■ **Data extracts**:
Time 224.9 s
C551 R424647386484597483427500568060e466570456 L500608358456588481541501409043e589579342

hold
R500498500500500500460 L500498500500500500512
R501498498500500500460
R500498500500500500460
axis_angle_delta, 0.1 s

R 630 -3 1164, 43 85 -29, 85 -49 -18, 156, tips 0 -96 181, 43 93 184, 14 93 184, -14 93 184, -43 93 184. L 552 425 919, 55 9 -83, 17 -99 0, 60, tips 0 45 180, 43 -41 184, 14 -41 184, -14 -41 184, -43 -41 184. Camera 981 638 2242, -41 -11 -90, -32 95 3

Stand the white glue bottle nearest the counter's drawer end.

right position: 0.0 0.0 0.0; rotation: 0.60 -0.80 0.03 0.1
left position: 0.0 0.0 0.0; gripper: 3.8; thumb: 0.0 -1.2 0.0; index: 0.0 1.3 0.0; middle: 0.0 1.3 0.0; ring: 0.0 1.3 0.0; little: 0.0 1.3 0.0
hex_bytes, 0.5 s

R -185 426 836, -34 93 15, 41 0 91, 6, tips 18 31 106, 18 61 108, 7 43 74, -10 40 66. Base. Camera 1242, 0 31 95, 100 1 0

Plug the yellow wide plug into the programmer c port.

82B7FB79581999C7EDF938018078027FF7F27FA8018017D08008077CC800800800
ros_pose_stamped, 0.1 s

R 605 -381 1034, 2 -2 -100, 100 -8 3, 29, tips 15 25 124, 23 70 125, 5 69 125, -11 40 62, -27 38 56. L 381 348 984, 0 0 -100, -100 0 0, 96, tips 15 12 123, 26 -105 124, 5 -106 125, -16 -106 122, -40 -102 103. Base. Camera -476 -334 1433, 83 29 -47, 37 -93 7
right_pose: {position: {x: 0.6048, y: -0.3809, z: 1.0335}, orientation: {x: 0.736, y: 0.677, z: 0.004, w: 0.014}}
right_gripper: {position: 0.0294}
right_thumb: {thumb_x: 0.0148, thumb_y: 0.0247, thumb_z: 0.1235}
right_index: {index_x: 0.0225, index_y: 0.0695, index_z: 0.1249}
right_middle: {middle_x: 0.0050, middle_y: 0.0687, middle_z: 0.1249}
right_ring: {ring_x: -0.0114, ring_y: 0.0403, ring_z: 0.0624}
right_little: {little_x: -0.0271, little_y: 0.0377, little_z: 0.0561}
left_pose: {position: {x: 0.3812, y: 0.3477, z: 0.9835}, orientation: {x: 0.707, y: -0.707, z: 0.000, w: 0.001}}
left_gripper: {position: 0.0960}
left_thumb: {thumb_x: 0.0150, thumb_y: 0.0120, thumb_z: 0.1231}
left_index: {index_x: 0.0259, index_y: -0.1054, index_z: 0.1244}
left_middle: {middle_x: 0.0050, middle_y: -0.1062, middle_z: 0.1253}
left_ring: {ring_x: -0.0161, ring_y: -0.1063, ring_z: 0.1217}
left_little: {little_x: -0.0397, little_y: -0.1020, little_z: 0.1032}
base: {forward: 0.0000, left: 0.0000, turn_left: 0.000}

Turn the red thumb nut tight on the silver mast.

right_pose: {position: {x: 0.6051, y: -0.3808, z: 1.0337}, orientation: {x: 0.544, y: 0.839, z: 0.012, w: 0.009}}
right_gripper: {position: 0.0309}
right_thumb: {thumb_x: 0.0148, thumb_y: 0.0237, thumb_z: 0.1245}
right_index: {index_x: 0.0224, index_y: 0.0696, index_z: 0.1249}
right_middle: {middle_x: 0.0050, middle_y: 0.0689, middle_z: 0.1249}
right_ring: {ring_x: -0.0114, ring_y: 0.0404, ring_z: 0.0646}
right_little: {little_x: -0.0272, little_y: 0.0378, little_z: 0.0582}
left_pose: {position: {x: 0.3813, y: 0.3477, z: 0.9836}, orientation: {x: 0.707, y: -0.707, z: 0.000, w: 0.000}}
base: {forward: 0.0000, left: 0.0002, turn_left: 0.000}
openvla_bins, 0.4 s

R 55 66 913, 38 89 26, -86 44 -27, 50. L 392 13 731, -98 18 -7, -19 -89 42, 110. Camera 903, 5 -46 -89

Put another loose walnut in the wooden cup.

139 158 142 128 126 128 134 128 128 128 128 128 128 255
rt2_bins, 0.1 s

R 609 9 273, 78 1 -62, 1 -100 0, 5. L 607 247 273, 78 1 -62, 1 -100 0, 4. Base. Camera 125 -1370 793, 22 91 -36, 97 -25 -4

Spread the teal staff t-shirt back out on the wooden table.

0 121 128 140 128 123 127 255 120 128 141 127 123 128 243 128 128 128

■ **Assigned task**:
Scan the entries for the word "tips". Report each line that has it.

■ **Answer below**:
R 630 -3 1164, 43 85 -29, 85 -49 -18, 156, tips 0 -96 181, 43 93 184, 14 93 184, -14 93 184, -43 93 184. L 552 425 919, 55 9 -83, 17 -99 0, 60, tips 0 45 180, 43 -41 184, 14 -41 184, -14 -41 184, -43 -41 184. Camera 981 638 2242, -41 -11 -90, -32 95 3
R -185 426 836, -34 93 15, 41 0 91, 6, tips 18 31 106, 18 61 108, 7 43 74, -10 40 66. Base. Camera 1242, 0 31 95, 100 1 0
R 605 -381 1034, 2 -2 -100, 100 -8 3, 29, tips 15 25 124, 23 70 125, 5 69 125, -11 40 62, -27 38 56. L 381 348 984, 0 0 -100, -100 0 0, 96, tips 15 12 123, 26 -105 124, 5 -106 125, -16 -106 122, -40 -102 103. Base. Camera -476 -334 1433, 83 29 -47, 37 -93 7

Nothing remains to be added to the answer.